The CHAT Word
Status: Current Last modified: 2026-05-29 18:43 EDT
“Word” is the most complex and most misunderstood concept in CHAT. This chapter documents what a word actually is, how the grammar parses it, and how the Rust model represents it. If you maintain this codebase, you will encounter word-level bugs. This chapter exists so you can understand them.
The Fundamental Rule
Whitespace delimits words. Contiguous non-whitespace characters form one word token. This applies everywhere on the main tier.
*CHI: hello world .
^^^^^ word: "hello"
^^^^^ word: "world"
The grammar uses extras: $ => [] – no implicit whitespace. Whitespace
nodes (whitespaces, space) are explicit in the CST. Tree-sitter does
not skip whitespace between tokens. This is the foundation of every
tokenization decision in the grammar.
There are no exceptions to this rule. Every ambiguity described in this chapter is resolved by applying this rule consistently.
Word Structure
A word in the grammar is standalone_word – a sequence of an optional
prefix, a required body, optional suffixes, and an optional POS tag.
The following diagram shows the full decomposition. All named nodes are separate CST children.
flowchart TD
sw["standalone_word\n(grammar.js, prec.right 6)"]
zero["zero\n'0' -- omission prefix"]
wp["word_prefix\n'&-' filler | '&~' nonword | '&+' fragment"]
wb["word_body\n(required)"]
fm["form_marker\n@b, @c, @d, @z:label, ..."]
wls["word_lang_suffix\n@s, @s:eng, @s:eng+fra"]
pos["pos_tag\n$n, $v, $adj, ..."]
sw -->|"optional prefix"| zero & wp
sw -->|"required"| wb
sw -->|"optional suffix"| fm & wls
sw -->|"optional"| pos
ws["word_segment\npure spoken text"]
short["shortening\n'(text)' omitted sound"]
sm["stress_marker\nprimary or secondary"]
len["lengthening\n':' one or more colons"]
op["overlap_point\none of four brackets"]
cae["ca_element\nsingle CA marker"]
cad["ca_delimiter\npaired CA marker"]
ub["underline_begin\ncontrol char pair"]
ue["underline_end\ncontrol char pair"]
cm["'+'\ncompound marker"]
wb -->|"children (any order)"| ws & short & sm & len & op & cae & cad & ub & ue & cm
In the grammar (search grammar/grammar.js for the standalone_word
and word_body rules), the structure is:
standalone_word: $ => prec.right(6, seq(
optional(choice($.word_prefix, $.zero)),
$.word_body,
optional($.form_marker),
optional($.word_lang_suffix),
optional($.pos_tag),
)),
word_body: $ => prec.right(choice(
seq(
choice($.word_segment, $.shortening, $.stress_marker),
repeat(choice($.word_segment, $.shortening, $.stress_marker, $._word_marker)),
),
seq(
choice($.overlap_point, $.ca_element, $.ca_delimiter, $.underline_begin),
choice($.word_segment, $.shortening, $.stress_marker),
repeat(choice($.word_segment, $.shortening, $.stress_marker, $._word_marker)),
),
)),
word_body has two branches:
- Standard start: the word begins with
word_segment,shortening, orstress_marker, followed by any number of body children. - Marker-initial: the word begins with a structural marker (overlap,
CA, underline), but that marker must be immediately followed by text
content.
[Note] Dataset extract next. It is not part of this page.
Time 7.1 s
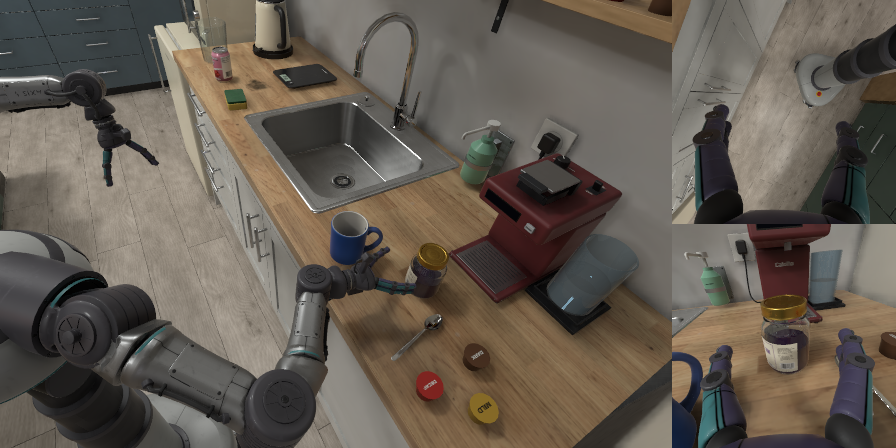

This prevents degenerate words like a standalone overlap marker
from forming a valid
standalone_word.
Lengthening and + (compound marker) are excluded from starting a word
body. This is how standalone : falls through to separator(colon) –
see Section 5 (Tokenization Ambiguities) below.
The word_segment Purity Invariant
word_segment contains ONLY pure spoken text. All structural markers
are separate typed children in word_body, never consumed by word_segment.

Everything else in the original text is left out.